Figure 5: Engagement times across feedback conditions.
These null results suggest a ceiling effect, with students producing high-quality drafts prior to feedback. The feedback thus serves more as validation and refinement than as a driver of substantial improvement. The absence of confidence erosion across conditions is notable, indicating that none of the feedback types undermined self-efficacy.
Implications for AI-Driven Feedback Design
The empirical evidence supports several key implications:
- Prompt engineering is critical: Linguistic and functional differentiation of feedback types is achievable and necessary for controlled pedagogical interventions.
- Hybrid feedback is optimal for engagement: Integrating directive and metacognitive elements increases revision rates and supports both immediate and reflective engagement.
- Metacognitive feedback alone may be insufficient for novices: Without scaffolding, reflective prompts can lead to cognitive overload and inaction.

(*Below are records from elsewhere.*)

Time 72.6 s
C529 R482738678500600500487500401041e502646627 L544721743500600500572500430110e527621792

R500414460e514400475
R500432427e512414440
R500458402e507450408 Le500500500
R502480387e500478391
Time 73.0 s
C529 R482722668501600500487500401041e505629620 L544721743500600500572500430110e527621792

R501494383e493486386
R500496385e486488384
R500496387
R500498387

- No evidence of differential impact on confidence or final resource quality: Feedback type does not affect self-efficacy or performance in high-performing cohorts, suggesting a role for feedback in consolidation rather than remediation.
These findings align with recent meta-analyses and systematic reviews indicating that feedback effectiveness is context-dependent and mediated by learner readiness, feedback literacy, and task difficulty.

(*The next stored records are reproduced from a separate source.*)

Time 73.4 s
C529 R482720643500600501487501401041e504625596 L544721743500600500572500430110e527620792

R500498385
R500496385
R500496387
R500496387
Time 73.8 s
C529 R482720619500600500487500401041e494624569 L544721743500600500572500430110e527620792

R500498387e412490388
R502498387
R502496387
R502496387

Limitations and Future Directions
The study is limited by its single-course context and high baseline performance, which may mask potential effects in more heterogeneous or lower-achieving populations. Behavioral proxies (time-on-task, revision rates) do not capture deeper cognitive or affective processes. Future work should incorporate qualitative analyses of feedback uptake, longitudinal tracking of transfer effects, and integration of emotional and motivational dimensions in feedback design.

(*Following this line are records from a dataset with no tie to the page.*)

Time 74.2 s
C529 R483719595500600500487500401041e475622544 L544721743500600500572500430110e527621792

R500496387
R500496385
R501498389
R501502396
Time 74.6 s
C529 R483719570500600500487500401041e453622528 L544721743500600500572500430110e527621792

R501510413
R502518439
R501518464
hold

The scalability and consistency of AI-generated feedback offer unique opportunities for large-scale, controlled studies of feedback mechanisms. Advances in LLM prompt engineering, affective computing, and adaptive feedback systems will further refine the capacity of AI to support differentiated, personalized learning at scale.
Conclusion
This RCT demonstrates that AI-generated feedback can be systematically engineered to deliver directive, metacognitive, and hybrid interventions with clear linguistic and functional distinctions. Hybrid feedback maximizes revision engagement while maintaining reflective scaffolding, without compromising confidence or resource quality. The results provide robust empirical guidance for the design and deployment of AI-driven feedback systems in higher education, emphasizing the importance of prompt design, feedback literacy, and adaptive scaffolding. The integration of AI in feedback processes holds promise for scalable, personalized, and pedagogically aligned support, contingent on ongoing refinement and contextualization.